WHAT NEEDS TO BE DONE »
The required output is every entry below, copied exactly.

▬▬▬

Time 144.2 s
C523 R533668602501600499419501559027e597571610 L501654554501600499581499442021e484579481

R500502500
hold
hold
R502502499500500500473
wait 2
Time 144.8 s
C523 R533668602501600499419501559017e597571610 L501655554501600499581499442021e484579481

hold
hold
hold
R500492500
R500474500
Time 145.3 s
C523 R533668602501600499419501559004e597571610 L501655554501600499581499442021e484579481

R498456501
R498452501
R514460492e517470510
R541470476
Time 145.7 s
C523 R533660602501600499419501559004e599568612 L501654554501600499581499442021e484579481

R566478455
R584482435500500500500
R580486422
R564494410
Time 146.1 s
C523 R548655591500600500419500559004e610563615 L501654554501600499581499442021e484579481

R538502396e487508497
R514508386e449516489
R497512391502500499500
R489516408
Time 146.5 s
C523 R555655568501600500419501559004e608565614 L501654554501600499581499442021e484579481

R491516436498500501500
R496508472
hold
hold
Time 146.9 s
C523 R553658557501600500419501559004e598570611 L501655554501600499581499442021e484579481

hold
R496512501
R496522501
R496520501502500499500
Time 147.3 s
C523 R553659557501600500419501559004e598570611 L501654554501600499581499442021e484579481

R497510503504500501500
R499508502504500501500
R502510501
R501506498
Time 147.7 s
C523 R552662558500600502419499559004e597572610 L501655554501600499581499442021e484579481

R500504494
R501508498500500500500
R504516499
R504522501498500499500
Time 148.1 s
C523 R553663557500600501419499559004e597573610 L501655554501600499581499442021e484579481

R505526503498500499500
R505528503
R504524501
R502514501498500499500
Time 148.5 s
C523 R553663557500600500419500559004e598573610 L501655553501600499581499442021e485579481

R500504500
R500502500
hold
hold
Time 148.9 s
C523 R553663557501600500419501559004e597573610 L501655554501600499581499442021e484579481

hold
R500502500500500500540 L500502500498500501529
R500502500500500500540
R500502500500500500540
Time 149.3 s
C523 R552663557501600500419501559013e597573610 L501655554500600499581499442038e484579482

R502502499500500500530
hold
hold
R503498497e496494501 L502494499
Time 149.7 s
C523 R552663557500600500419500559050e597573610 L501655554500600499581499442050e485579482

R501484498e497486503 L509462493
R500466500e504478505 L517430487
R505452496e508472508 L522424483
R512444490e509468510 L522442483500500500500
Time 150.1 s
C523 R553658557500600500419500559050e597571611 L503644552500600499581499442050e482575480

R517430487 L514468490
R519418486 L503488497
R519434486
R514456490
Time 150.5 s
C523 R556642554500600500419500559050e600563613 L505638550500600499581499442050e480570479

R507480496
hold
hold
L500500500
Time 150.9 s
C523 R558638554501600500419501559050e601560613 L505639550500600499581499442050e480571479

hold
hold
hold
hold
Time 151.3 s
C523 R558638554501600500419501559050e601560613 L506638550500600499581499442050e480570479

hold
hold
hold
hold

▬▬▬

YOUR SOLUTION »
Time 144.2 s
C523 R533668602501600499419501559027e597571610 L501654554501600499581499442021e484579481

R500502500
hold
hold
R502502499500500500473
wait 2
Time 144.8 s
C523 R533668602501600499419501559017e597571610 L501655554501600499581499442021e484579481

hold
hold
hold
R500492500
R500474500
Time 145.3 s
C523 R533668602501600499419501559004e597571610 L501655554501600499581499442021e484579481

R498456501
R498452501
R514460492e517470510
R541470476
Time 145.7 s
C523 R533660602501600499419501559004e599568612 L501654554501600499581499442021e484579481

R566478455
R584482435500500500500
R580486422
R564494410
Time 146.1 s
C523 R548655591500600500419500559004e610563615 L501654554501600499581499442021e484579481

R538502396e487508497
R514508386e449516489
R497512391502500499500
R489516408
Time 146.5 s
C523 R555655568501600500419501559004e608565614 L501654554501600499581499442021e484579481

R491516436498500501500
R496508472
hold
hold
Time 146.9 s
C523 R553658557501600500419501559004e598570611 L501655554501600499581499442021e484579481

hold
R496512501
R496522501
R496520501502500499500
Time 147.3 s
C523 R553659557501600500419501559004e598570611 L501654554501600499581499442021e484579481

R497510503504500501500
R499508502504500501500
R502510501
R501506498
Time 147.7 s
C523 R552662558500600502419499559004e597572610 L501655554501600499581499442021e484579481

R500504494
R501508498500500500500
R504516499
R504522501498500499500
Time 148.1 s
C523 R553663557500600501419499559004e597573610 L501655554501600499581499442021e484579481

R505526503498500499500
R505528503
R504524501
R502514501498500499500
Time 148.5 s
C523 R553663557500600500419500559004e598573610 L501655553501600499581499442021e485579481

R500504500
R500502500
hold
hold
Time 148.9 s
C523 R553663557501600500419501559004e597573610 L501655554501600499581499442021e484579481

hold
R500502500500500500540 L500502500498500501529
R500502500500500500540
R500502500500500500540
Time 149.3 s
C523 R552663557501600500419501559013e597573610 L501655554500600499581499442038e484579482

R502502499500500500530
hold
hold
R503498497e496494501 L502494499
Time 149.7 s
C523 R552663557500600500419500559050e597573610 L501655554500600499581499442050e485579482

R501484498e497486503 L509462493
R500466500e504478505 L517430487
R505452496e508472508 L522424483
R512444490e509468510 L522442483500500500500
Time 150.1 s
C523 R553658557500600500419500559050e597571611 L503644552500600499581499442050e482575480

R517430487 L514468490
R519418486 L503488497
R519434486
R514456490
Time 150.5 s
C523 R556642554500600500419500559050e600563613 L505638550500600499581499442050e480570479

R507480496
hold
hold
L500500500
Time 150.9 s
C523 R558638554501600500419501559050e601560613 L505639550500600499581499442050e480571479

hold
hold
hold
hold
Time 151.3 s
C523 R558638554501600500419501559050e601560613 L506638550500600499581499442050e480570479

hold
hold
hold
hold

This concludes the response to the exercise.